Featuring Mike Schall, Managing Director of FocalPoint Partners
by Rebecca Patt, Senior Vice President of Development, Wray Executive Search
Mike Schall is a CPG food industry veteran leader who joined the F&B investment banking sector in 2020 with FocalPoint Partners. FocalPoint is an independent investment bank specializing in mergers and acquisitions, private placements, financial restructurings, and special situation transactions, with offices in Los Angeles, Chicago, New York, and Shanghai. Previously, he spent ten years with Whole Foods Market as a product development advisor and then team member, where he led the innovative plant-based Engine 2 Plant-Strong brand and then became Senior Principal of Global Growth and Business Development. Mike grew up in the restaurant business and has been a C-level leader and board member across multiple segments of the CPG food business for over than 30 years. I spoke with Mike on March 13, 2020.

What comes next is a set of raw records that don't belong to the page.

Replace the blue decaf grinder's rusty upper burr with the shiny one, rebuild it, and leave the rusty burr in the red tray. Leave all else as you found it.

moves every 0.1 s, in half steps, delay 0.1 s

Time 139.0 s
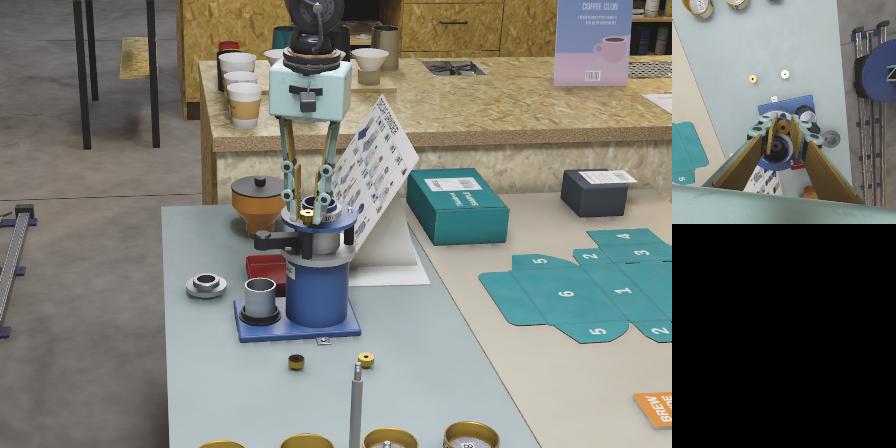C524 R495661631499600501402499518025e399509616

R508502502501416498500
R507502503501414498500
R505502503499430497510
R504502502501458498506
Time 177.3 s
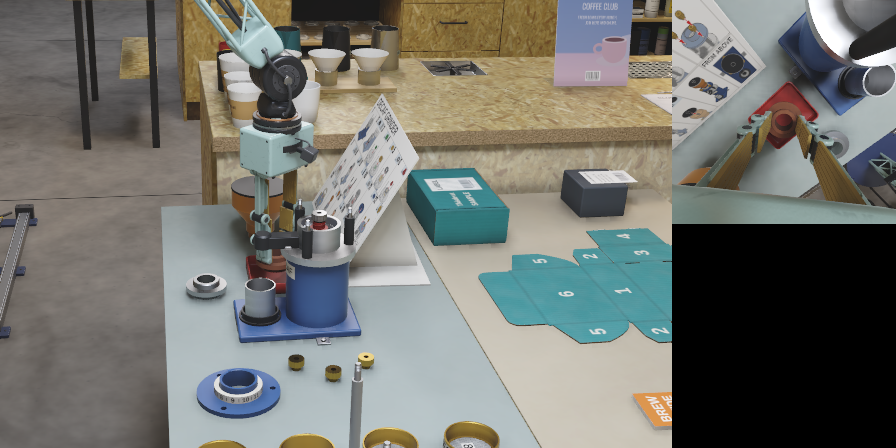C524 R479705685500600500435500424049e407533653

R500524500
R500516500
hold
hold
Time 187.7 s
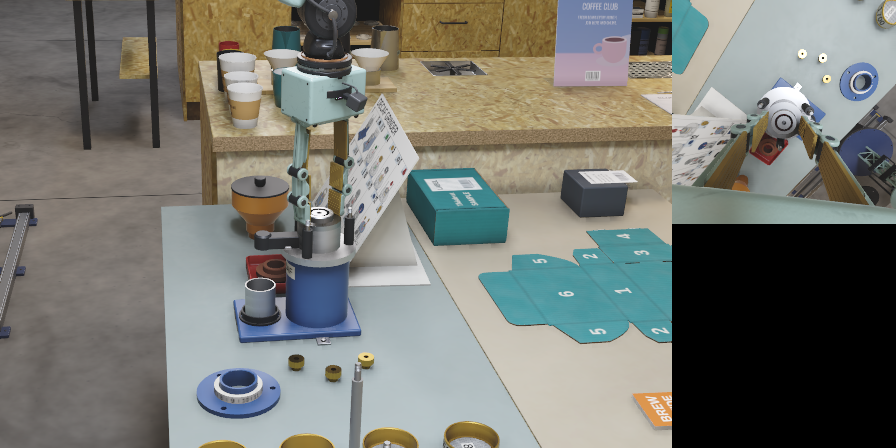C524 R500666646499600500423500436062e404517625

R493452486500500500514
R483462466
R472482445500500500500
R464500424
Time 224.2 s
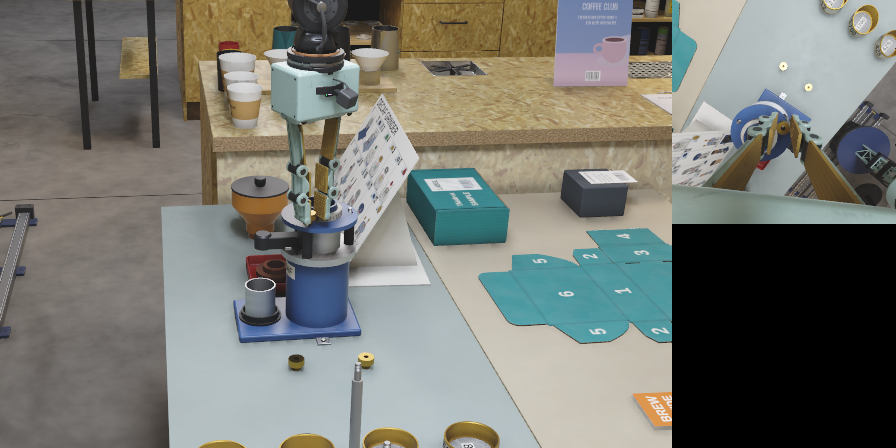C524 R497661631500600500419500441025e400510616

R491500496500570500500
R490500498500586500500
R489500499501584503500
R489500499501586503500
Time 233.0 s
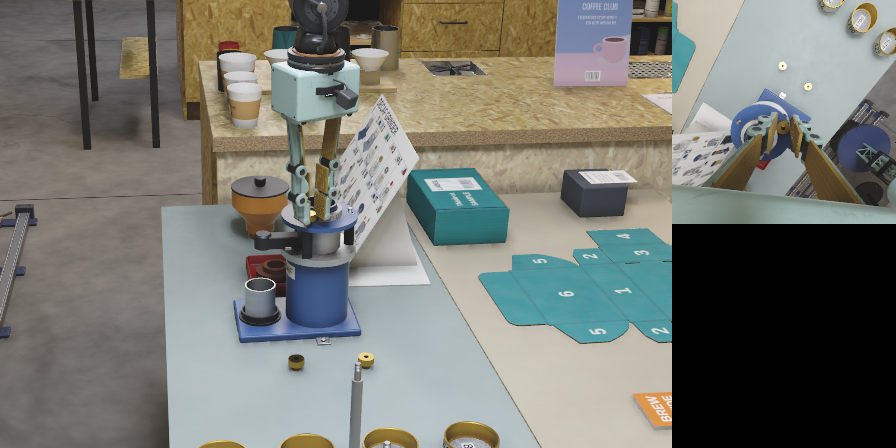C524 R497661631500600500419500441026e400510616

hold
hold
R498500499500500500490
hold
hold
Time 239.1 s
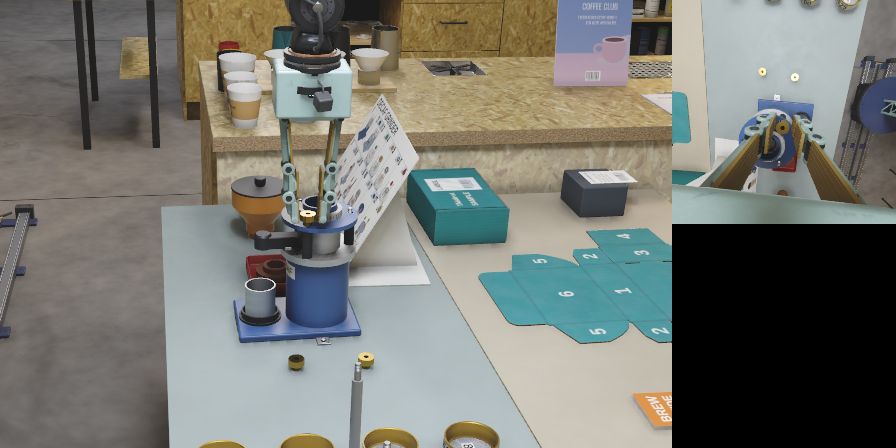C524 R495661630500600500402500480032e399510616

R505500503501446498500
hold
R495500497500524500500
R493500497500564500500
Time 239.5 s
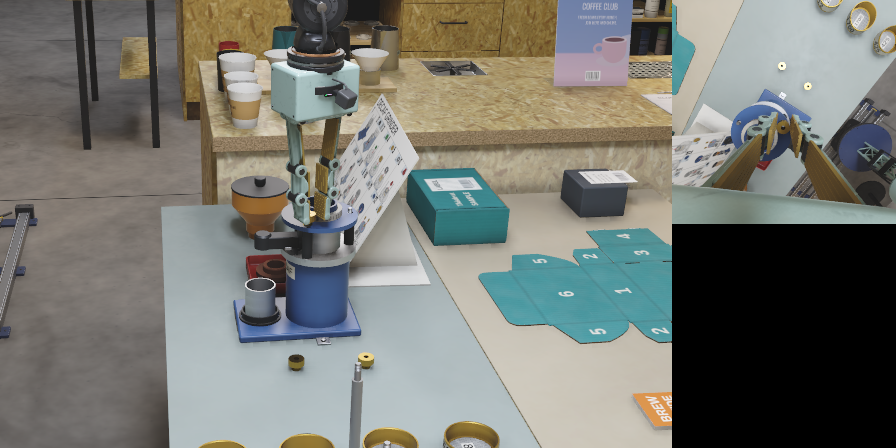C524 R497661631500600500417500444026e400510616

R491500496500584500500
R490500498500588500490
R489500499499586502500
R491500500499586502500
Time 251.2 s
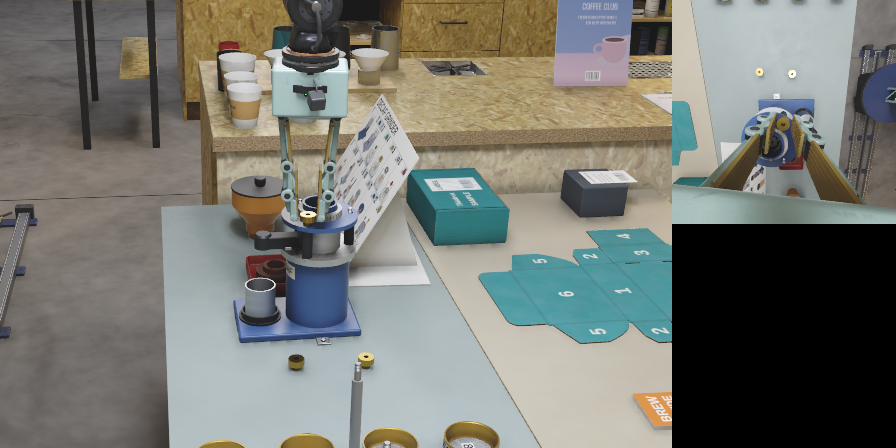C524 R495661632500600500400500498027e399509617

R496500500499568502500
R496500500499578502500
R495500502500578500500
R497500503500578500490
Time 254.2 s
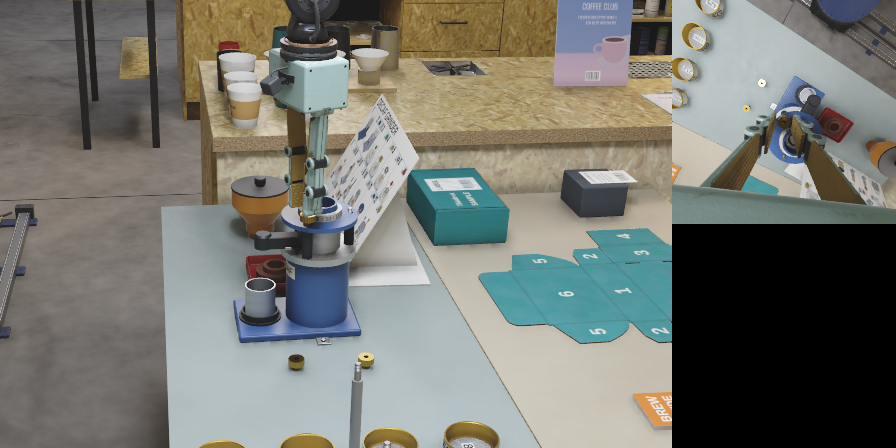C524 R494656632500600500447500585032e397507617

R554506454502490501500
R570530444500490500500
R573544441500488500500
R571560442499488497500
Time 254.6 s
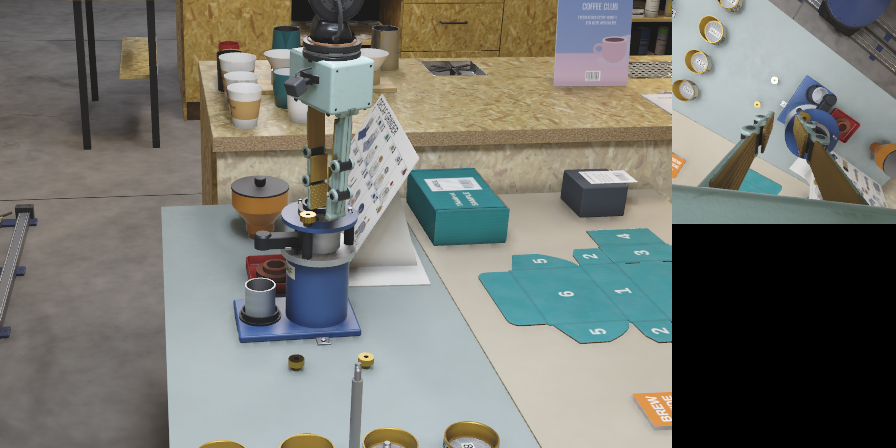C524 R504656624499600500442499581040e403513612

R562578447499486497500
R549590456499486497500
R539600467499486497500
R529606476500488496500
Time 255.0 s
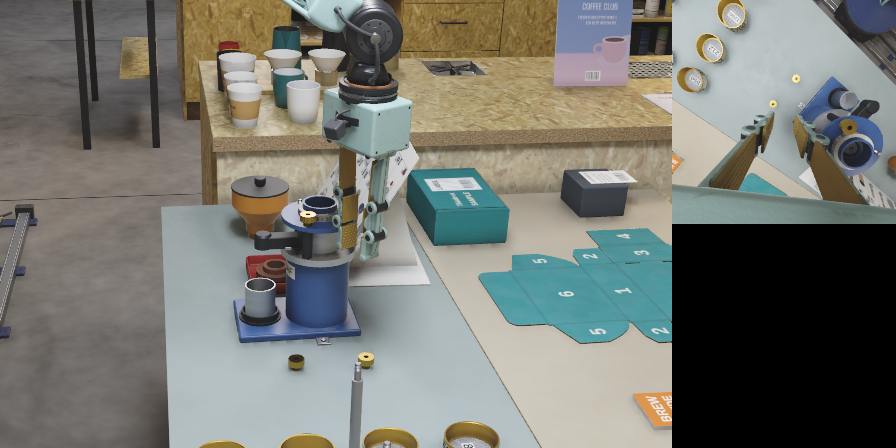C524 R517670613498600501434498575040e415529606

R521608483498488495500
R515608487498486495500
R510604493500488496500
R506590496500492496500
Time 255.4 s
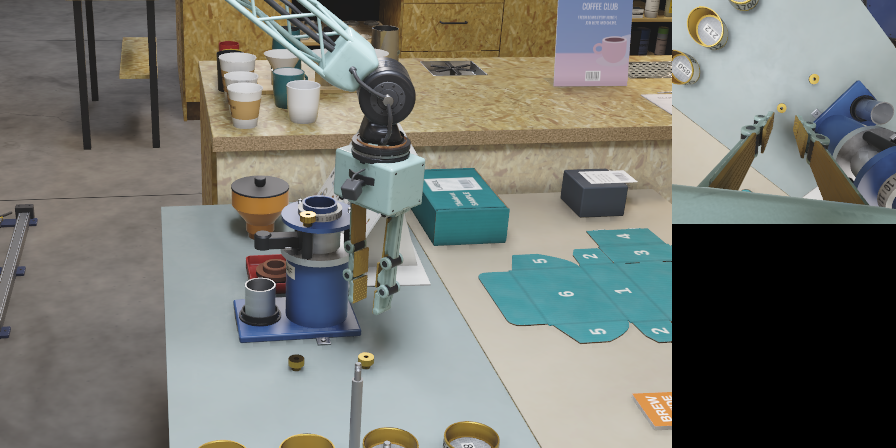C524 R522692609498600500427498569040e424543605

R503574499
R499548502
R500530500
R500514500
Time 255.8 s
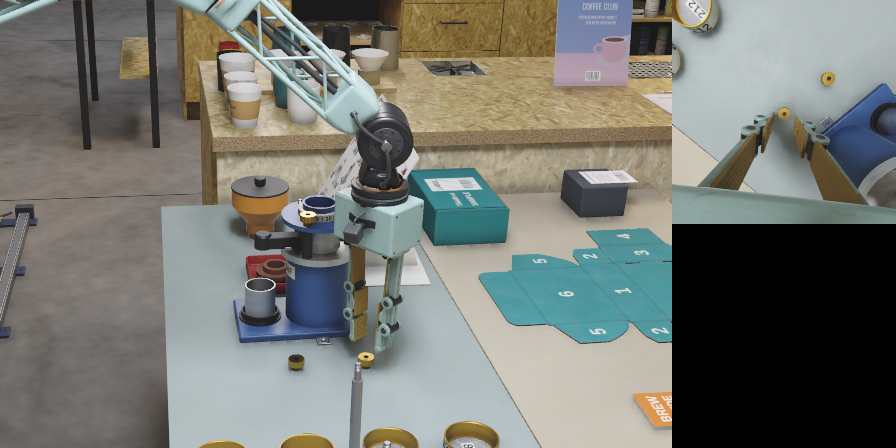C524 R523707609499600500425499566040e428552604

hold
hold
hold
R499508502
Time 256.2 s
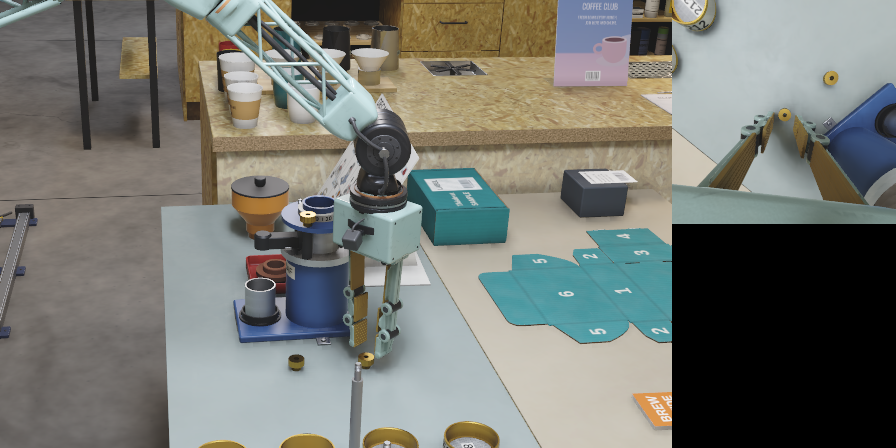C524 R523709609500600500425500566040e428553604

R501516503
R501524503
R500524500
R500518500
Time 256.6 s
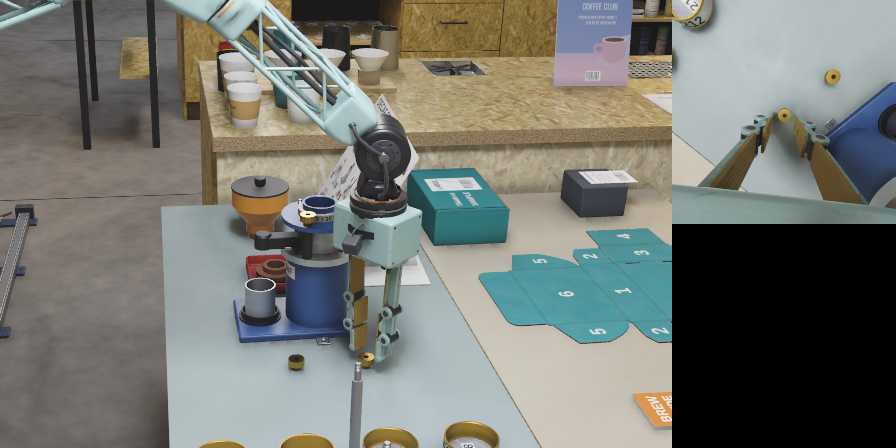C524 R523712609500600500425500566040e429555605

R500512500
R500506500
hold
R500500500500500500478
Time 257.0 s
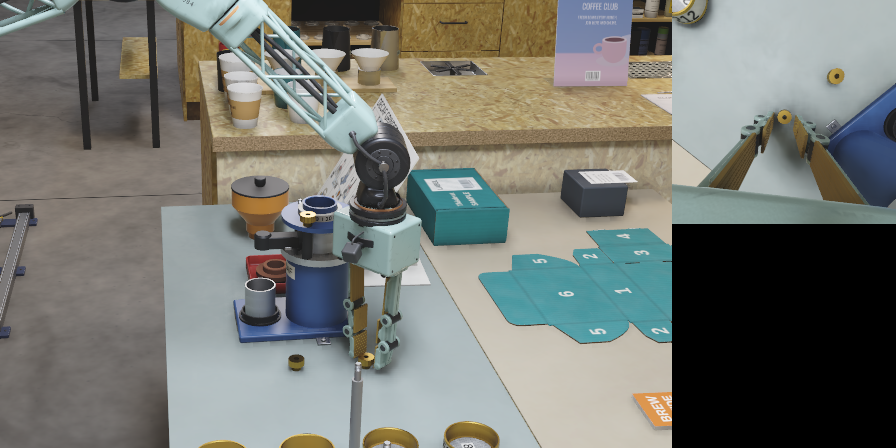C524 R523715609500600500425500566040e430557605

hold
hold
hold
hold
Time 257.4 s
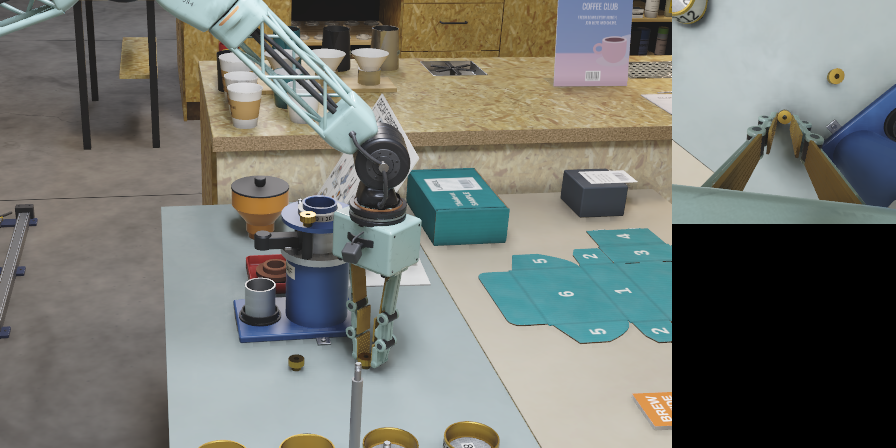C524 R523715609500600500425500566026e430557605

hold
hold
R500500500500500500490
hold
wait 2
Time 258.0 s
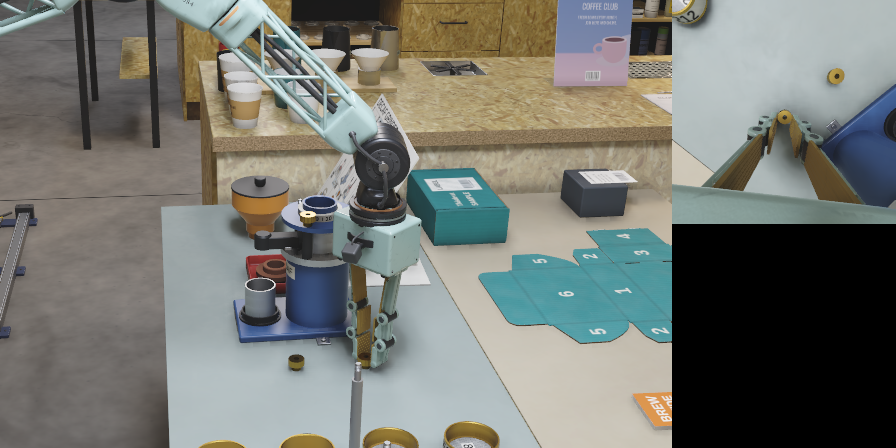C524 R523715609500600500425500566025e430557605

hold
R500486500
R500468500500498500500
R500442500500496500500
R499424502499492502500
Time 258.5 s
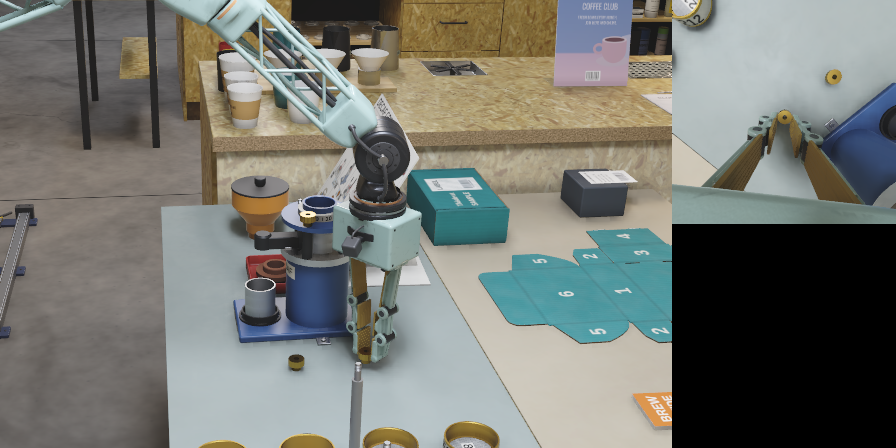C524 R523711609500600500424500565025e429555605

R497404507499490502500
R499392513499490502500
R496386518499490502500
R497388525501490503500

Mike, this interview finds us in a global crisis. I would like to address current events and how they are impacting you, your community, and your business.
The last several weeks, and most importantly the last week, has been very tumultuous and very turbulent for life in general, and the speed at which information or misinformation is guiding consumer decisions, specifically how and where we go, what we eat and what we touch is really impacting our world like never before.
The first thing you’re noticing, unfortunately, if you’ve been to a grocery store over the last 24 hours is lots of holes on the shelves. Behaviors are changing with the way people eat and the way people prepare food, both at home and outside the home. I think that’s the biggest significant sea change. For my business practice, I’m looking at the question of how long do these behaviors last and what categories do they impact in the food and beverage sector, manufacturers, co-manufacturers and branded marketers throughout the food chain?
I think that this dynamic that we’re seeing is not only changing the way people prepare and consume food but also what foods they consume to keep themselves healthier. So, I think on a high-level basis, it’s the impact of a massive unexpected, “Black Swan” event and drilling it down through a lens of food and beverage companies, either as a merchant, marketer or as a manufacturer in my prior life, and then how it may affect us.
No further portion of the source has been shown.